L’ordonnance de validation a été rendue le 28 janvier 2026. Le juge-commissaire (tribunal de commerce de Rabat) a admis la créance de BoA à hauteur de 36.528.476,36 dirhams. Saisie depuis juin 2023, la juridiction a tranché après une longue instruction marquée par deux expertises.
Avec cette décision, la dette bancaire validée à ce stade atteint désormais environ 161,5 millions de dirhams. Le montant est répartis entre la Banque Populaire (67 MDH), Société Générale Maroc (38 MDH), Attijariwafa Bank (20 MDH, montant contesté en appel) et Bank of Africa (36,5 MDH).
Au-delà des banques, le passif d’Oulad Zerrad reste dominé par les créanciers publics, notamment l’administration fiscale (environ 182 MDH) et la CNSS (près de 30 MDH), dont les créances ont été admises à titre privilégié.
L’entreprise, initialement placée en liquidation judiciaire, bénéficie aujourd’hui d’un plan de continuation sur dix ans, prévoyant un rééchelonnement de ses dettes selon le rang des créanciers.

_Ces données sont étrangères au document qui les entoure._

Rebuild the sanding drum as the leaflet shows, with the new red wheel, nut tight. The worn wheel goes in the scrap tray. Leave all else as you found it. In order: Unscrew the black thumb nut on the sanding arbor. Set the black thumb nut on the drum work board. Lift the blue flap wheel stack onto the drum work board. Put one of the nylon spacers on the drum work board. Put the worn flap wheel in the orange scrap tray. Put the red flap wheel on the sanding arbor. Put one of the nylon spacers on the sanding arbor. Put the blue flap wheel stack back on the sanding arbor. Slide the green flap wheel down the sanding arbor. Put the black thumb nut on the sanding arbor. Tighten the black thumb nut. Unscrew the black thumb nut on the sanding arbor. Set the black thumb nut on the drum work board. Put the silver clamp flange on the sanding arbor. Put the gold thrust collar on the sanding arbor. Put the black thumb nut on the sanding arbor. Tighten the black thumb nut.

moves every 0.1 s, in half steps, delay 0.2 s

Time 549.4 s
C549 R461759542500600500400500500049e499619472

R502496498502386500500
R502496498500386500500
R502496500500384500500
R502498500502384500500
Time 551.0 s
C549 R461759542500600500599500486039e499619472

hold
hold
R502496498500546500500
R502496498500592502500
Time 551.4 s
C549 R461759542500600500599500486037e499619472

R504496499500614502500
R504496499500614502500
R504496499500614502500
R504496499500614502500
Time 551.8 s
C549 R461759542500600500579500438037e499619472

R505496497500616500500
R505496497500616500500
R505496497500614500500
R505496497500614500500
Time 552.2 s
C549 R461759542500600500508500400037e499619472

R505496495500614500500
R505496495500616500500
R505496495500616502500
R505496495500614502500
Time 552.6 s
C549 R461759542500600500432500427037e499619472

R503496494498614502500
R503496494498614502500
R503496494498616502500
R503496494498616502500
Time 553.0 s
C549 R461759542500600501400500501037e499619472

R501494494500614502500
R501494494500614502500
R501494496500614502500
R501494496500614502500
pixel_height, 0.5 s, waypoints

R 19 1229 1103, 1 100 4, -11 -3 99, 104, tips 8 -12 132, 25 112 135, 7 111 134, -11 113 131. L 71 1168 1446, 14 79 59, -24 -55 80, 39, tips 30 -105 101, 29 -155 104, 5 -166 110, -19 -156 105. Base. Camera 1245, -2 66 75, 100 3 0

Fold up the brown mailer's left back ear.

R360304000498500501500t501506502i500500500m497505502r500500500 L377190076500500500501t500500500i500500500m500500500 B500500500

L’histoire entre Oulad Zerrad et les banques ne se résume pas aux vérifications des créances. Selon nos informations, l’opérateur BTP, un des plus importants au Maroc, a attaqué des établissements en justice pour faute bancaire. On cite le cas d’une action dirigée contre BoA, qui a été rejetée en 2024 par le tribunal de commerce. Une demande simialaire visant Saham Bank a également debouché sur un rejet. Le dossier a été jugé en mai 2025.